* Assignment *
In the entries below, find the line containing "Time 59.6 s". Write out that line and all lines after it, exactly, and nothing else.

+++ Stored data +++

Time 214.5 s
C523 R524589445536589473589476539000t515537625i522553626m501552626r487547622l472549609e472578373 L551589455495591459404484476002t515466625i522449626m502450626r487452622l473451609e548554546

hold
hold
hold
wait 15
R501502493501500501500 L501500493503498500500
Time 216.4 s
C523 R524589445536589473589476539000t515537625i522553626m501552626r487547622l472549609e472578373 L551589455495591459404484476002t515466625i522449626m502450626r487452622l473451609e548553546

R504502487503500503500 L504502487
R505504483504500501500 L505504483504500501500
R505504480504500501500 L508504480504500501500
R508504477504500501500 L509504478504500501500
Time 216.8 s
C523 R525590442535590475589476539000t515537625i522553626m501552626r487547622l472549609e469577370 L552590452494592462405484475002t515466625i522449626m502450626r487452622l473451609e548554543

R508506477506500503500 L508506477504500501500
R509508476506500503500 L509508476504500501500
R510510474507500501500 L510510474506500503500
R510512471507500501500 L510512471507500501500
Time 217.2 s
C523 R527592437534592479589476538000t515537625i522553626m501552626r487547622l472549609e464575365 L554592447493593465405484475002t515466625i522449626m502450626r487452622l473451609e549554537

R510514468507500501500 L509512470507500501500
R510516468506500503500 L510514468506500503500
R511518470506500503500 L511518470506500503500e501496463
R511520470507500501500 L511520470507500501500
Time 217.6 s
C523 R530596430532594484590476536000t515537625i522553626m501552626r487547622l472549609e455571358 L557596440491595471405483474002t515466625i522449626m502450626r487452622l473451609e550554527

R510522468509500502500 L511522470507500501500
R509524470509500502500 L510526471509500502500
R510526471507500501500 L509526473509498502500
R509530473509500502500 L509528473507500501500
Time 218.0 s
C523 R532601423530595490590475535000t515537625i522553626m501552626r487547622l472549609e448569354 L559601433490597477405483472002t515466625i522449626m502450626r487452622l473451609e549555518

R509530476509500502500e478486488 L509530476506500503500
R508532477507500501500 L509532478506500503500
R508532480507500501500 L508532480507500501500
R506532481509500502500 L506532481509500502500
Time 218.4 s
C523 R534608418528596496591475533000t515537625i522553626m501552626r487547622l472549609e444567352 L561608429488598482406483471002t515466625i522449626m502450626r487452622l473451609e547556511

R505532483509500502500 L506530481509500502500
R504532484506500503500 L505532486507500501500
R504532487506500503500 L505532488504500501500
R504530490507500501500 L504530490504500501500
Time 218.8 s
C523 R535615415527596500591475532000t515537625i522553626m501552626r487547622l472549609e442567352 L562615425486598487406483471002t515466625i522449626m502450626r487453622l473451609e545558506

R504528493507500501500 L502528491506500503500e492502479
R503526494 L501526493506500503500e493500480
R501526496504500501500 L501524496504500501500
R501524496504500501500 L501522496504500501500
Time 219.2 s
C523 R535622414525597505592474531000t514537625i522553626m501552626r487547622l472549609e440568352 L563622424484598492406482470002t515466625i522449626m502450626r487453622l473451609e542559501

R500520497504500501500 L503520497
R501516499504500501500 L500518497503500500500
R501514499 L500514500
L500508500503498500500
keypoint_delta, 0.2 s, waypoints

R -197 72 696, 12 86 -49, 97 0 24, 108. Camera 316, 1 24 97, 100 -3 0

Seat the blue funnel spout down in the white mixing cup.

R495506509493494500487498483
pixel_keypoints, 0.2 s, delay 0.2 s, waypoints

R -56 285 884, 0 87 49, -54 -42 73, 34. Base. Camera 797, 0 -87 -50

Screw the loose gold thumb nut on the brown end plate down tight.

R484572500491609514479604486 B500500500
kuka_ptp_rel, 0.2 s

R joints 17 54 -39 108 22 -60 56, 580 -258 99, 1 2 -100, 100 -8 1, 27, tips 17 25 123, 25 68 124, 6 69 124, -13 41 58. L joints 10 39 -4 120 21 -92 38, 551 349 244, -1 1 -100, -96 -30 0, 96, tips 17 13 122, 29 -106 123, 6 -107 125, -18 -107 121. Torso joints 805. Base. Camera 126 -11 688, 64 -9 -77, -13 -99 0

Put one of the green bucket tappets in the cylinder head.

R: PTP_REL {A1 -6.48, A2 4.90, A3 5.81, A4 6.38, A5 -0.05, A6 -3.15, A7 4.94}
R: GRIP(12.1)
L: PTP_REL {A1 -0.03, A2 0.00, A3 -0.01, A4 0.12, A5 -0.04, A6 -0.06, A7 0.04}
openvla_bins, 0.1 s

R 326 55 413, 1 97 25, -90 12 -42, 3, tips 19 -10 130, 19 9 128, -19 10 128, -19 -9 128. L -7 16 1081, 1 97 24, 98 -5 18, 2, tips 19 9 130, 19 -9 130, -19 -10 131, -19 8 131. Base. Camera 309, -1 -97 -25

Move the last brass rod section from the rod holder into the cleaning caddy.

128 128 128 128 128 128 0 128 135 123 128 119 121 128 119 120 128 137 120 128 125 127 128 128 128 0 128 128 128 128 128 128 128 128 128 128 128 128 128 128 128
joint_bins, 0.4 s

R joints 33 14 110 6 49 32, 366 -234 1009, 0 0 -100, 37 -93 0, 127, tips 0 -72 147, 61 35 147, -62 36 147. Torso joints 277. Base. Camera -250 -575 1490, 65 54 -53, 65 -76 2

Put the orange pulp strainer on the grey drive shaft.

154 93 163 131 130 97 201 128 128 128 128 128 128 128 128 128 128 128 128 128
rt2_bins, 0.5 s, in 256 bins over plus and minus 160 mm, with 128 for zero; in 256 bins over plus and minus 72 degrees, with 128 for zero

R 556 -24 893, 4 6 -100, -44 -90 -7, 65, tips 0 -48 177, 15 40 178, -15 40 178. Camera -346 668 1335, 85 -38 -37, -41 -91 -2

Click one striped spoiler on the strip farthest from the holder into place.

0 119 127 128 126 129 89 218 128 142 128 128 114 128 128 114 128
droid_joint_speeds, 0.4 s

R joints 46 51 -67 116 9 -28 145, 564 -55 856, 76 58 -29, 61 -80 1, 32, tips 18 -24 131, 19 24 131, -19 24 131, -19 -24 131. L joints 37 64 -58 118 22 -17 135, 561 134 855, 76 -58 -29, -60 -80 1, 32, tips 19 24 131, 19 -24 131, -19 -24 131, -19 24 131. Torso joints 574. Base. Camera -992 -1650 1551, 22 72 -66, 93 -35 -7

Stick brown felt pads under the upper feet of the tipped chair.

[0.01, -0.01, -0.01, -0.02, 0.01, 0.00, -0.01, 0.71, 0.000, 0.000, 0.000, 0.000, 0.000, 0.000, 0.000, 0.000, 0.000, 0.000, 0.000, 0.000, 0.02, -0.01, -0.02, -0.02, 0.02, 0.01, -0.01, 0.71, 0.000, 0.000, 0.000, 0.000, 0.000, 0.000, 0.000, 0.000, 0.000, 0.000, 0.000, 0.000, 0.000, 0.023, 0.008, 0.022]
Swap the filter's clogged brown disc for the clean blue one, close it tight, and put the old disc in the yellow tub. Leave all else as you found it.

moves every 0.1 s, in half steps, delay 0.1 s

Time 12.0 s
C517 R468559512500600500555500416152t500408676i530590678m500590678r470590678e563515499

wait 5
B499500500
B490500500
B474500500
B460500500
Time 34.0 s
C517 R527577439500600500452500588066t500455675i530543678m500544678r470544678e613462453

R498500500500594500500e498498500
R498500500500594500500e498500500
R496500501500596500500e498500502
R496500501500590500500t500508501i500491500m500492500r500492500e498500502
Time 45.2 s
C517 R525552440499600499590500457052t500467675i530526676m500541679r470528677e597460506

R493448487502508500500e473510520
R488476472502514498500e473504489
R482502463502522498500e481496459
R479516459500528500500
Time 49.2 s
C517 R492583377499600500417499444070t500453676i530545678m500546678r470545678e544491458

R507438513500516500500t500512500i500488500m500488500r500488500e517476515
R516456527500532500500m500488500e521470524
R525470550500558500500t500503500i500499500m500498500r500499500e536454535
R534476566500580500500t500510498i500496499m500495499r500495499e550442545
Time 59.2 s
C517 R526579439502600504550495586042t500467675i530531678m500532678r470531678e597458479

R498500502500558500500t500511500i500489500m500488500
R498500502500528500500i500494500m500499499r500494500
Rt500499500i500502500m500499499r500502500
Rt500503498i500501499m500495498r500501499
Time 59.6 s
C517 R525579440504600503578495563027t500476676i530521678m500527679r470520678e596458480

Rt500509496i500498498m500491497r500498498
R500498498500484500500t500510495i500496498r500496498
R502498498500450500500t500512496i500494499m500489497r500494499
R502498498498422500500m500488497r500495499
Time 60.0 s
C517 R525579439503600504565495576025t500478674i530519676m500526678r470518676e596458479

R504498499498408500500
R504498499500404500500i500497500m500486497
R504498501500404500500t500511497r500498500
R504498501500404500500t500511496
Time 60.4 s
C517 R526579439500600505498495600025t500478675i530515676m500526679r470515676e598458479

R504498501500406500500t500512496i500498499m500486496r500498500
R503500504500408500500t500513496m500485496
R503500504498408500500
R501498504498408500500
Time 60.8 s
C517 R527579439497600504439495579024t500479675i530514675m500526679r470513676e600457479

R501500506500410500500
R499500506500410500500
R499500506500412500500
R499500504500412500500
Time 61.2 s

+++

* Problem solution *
Time 59.6 s
C517 R525579440504600503578495563027t500476676i530521678m500527679r470520678e596458480

Rt500509496i500498498m500491497r500498498
R500498498500484500500t500510495i500496498r500496498
R502498498500450500500t500512496i500494499m500489497r500494499
R502498498498422500500m500488497r500495499
Time 60.0 s
C517 R525579439503600504565495576025t500478674i530519676m500526678r470518676e596458479

R504498499498408500500
R504498499500404500500i500497500m500486497
R504498501500404500500t500511497r500498500
R504498501500404500500t500511496
Time 60.4 s
C517 R526579439500600505498495600025t500478675i530515676m500526679r470515676e598458479

R504498501500406500500t500512496i500498499m500486496r500498500
R503500504500408500500t500513496m500485496
R503500504498408500500
R501498504498408500500
Time 60.8 s
C517 R527579439497600504439495579024t500479675i530514675m500526679r470513676e600457479

R501500506500410500500
R499500506500410500500
R499500506500412500500
R499500504500412500500
Time 61.2 s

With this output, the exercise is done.